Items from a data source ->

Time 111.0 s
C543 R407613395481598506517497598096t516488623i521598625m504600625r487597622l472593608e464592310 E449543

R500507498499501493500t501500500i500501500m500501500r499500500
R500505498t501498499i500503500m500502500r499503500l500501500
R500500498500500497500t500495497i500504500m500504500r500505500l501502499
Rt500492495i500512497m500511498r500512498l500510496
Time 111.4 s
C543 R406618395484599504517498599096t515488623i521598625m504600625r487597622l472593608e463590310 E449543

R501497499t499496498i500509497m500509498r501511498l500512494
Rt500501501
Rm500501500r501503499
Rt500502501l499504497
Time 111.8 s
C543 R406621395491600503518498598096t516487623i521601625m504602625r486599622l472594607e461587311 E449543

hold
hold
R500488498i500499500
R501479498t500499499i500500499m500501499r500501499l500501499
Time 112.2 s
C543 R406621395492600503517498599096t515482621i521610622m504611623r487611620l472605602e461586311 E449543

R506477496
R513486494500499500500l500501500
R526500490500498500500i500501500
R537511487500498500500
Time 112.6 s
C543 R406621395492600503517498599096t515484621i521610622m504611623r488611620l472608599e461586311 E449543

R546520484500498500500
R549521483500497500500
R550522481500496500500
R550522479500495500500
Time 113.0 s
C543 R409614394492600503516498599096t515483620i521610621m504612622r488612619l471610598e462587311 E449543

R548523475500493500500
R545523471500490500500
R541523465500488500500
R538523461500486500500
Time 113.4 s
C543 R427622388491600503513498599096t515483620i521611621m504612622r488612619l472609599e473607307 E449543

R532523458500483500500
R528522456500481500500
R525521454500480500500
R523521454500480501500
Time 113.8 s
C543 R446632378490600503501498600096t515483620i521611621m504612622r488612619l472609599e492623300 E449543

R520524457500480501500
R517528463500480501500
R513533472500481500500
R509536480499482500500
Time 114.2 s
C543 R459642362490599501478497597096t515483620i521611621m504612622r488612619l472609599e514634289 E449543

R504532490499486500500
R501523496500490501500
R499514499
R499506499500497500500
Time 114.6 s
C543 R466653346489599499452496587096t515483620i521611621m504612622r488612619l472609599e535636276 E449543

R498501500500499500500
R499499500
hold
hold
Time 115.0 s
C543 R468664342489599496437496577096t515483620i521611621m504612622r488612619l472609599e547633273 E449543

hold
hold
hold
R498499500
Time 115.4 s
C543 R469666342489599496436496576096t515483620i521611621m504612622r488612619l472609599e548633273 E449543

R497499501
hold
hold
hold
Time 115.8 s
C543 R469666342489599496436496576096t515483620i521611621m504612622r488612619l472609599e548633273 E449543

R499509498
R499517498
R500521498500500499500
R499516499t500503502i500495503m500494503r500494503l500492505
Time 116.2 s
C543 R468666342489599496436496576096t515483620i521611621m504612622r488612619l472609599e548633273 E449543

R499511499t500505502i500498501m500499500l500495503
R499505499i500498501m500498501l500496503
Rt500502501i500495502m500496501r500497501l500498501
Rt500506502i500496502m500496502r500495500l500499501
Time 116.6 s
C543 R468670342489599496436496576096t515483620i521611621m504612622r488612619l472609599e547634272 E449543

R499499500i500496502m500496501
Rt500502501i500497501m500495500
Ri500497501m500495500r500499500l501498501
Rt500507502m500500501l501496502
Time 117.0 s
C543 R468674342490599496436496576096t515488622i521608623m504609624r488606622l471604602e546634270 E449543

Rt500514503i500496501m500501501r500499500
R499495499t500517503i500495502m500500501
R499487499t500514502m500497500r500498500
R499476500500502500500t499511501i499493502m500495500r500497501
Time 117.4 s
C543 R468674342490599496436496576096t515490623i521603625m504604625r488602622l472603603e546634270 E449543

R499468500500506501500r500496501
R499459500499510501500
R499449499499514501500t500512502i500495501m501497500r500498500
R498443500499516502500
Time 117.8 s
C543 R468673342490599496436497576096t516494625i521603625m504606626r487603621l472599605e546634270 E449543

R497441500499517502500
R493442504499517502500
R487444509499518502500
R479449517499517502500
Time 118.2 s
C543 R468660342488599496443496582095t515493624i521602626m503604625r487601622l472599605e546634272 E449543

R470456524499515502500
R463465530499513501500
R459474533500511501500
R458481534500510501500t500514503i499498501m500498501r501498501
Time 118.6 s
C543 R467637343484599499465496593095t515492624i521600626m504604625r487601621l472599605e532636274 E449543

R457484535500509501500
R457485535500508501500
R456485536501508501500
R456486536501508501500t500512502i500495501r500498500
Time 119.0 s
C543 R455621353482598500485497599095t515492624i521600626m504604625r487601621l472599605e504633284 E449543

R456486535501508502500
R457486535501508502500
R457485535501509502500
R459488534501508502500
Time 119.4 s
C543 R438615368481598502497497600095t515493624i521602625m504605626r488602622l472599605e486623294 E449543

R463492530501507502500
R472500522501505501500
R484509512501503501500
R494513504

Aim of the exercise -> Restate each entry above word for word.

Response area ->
Time 111.0 s
C543 R407613395481598506517497598096t516488623i521598625m504600625r487597622l472593608e464592310 E449543

R500507498499501493500t501500500i500501500m500501500r499500500
R500505498t501498499i500503500m500502500r499503500l500501500
R500500498500500497500t500495497i500504500m500504500r500505500l501502499
Rt500492495i500512497m500511498r500512498l500510496
Time 111.4 s
C543 R406618395484599504517498599096t515488623i521598625m504600625r487597622l472593608e463590310 E449543

R501497499t499496498i500509497m500509498r501511498l500512494
Rt500501501
Rm500501500r501503499
Rt500502501l499504497
Time 111.8 s
C543 R406621395491600503518498598096t516487623i521601625m504602625r486599622l472594607e461587311 E449543

hold
hold
R500488498i500499500
R501479498t500499499i500500499m500501499r500501499l500501499
Time 112.2 s
C543 R406621395492600503517498599096t515482621i521610622m504611623r487611620l472605602e461586311 E449543

R506477496
R513486494500499500500l500501500
R526500490500498500500i500501500
R537511487500498500500
Time 112.6 s
C543 R406621395492600503517498599096t515484621i521610622m504611623r488611620l472608599e461586311 E449543

R546520484500498500500
R549521483500497500500
R550522481500496500500
R550522479500495500500
Time 113.0 s
C543 R409614394492600503516498599096t515483620i521610621m504612622r488612619l471610598e462587311 E449543

R548523475500493500500
R545523471500490500500
R541523465500488500500
R538523461500486500500
Time 113.4 s
C543 R427622388491600503513498599096t515483620i521611621m504612622r488612619l472609599e473607307 E449543

R532523458500483500500
R528522456500481500500
R525521454500480500500
R523521454500480501500
Time 113.8 s
C543 R446632378490600503501498600096t515483620i521611621m504612622r488612619l472609599e492623300 E449543

R520524457500480501500
R517528463500480501500
R513533472500481500500
R509536480499482500500
Time 114.2 s
C543 R459642362490599501478497597096t515483620i521611621m504612622r488612619l472609599e514634289 E449543

R504532490499486500500
R501523496500490501500
R499514499
R499506499500497500500
Time 114.6 s
C543 R466653346489599499452496587096t515483620i521611621m504612622r488612619l472609599e535636276 E449543

R498501500500499500500
R499499500
hold
hold
Time 115.0 s
C543 R468664342489599496437496577096t515483620i521611621m504612622r488612619l472609599e547633273 E449543

hold
hold
hold
R498499500
Time 115.4 s
C543 R469666342489599496436496576096t515483620i521611621m504612622r488612619l472609599e548633273 E449543

R497499501
hold
hold
hold
Time 115.8 s
C543 R469666342489599496436496576096t515483620i521611621m504612622r488612619l472609599e548633273 E449543

R499509498
R499517498
R500521498500500499500
R499516499t500503502i500495503m500494503r500494503l500492505
Time 116.2 s
C543 R468666342489599496436496576096t515483620i521611621m504612622r488612619l472609599e548633273 E449543

R499511499t500505502i500498501m500499500l500495503
R499505499i500498501m500498501l500496503
Rt500502501i500495502m500496501r500497501l500498501
Rt500506502i500496502m500496502r500495500l500499501
Time 116.6 s
C543 R468670342489599496436496576096t515483620i521611621m504612622r488612619l472609599e547634272 E449543

R499499500i500496502m500496501
Rt500502501i500497501m500495500
Ri500497501m500495500r500499500l501498501
Rt500507502m500500501l501496502
Time 117.0 s
C543 R468674342490599496436496576096t515488622i521608623m504609624r488606622l471604602e546634270 E449543

Rt500514503i500496501m500501501r500499500
R499495499t500517503i500495502m500500501
R499487499t500514502m500497500r500498500
R499476500500502500500t499511501i499493502m500495500r500497501
Time 117.4 s
C543 R468674342490599496436496576096t515490623i521603625m504604625r488602622l472603603e546634270 E449543

R499468500500506501500r500496501
R499459500499510501500
R499449499499514501500t500512502i500495501m501497500r500498500
R498443500499516502500
Time 117.8 s
C543 R468673342490599496436497576096t516494625i521603625m504606626r487603621l472599605e546634270 E449543

R497441500499517502500
R493442504499517502500
R487444509499518502500
R479449517499517502500
Time 118.2 s
C543 R468660342488599496443496582095t515493624i521602626m503604625r487601622l472599605e546634272 E449543

R470456524499515502500
R463465530499513501500
R459474533500511501500
R458481534500510501500t500514503i499498501m500498501r501498501
Time 118.6 s
C543 R467637343484599499465496593095t515492624i521600626m504604625r487601621l472599605e532636274 E449543

R457484535500509501500
R457485535500508501500
R456485536501508501500
R456486536501508501500t500512502i500495501r500498500
Time 119.0 s
C543 R455621353482598500485497599095t515492624i521600626m504604625r487601621l472599605e504633284 E449543

R456486535501508502500
R457486535501508502500
R457485535501509502500
R459488534501508502500
Time 119.4 s
C543 R438615368481598502497497600095t515493624i521602625m504605626r488602622l472599605e486623294 E449543

R463492530501507502500
R472500522501505501500
R484509512501503501500
R494513504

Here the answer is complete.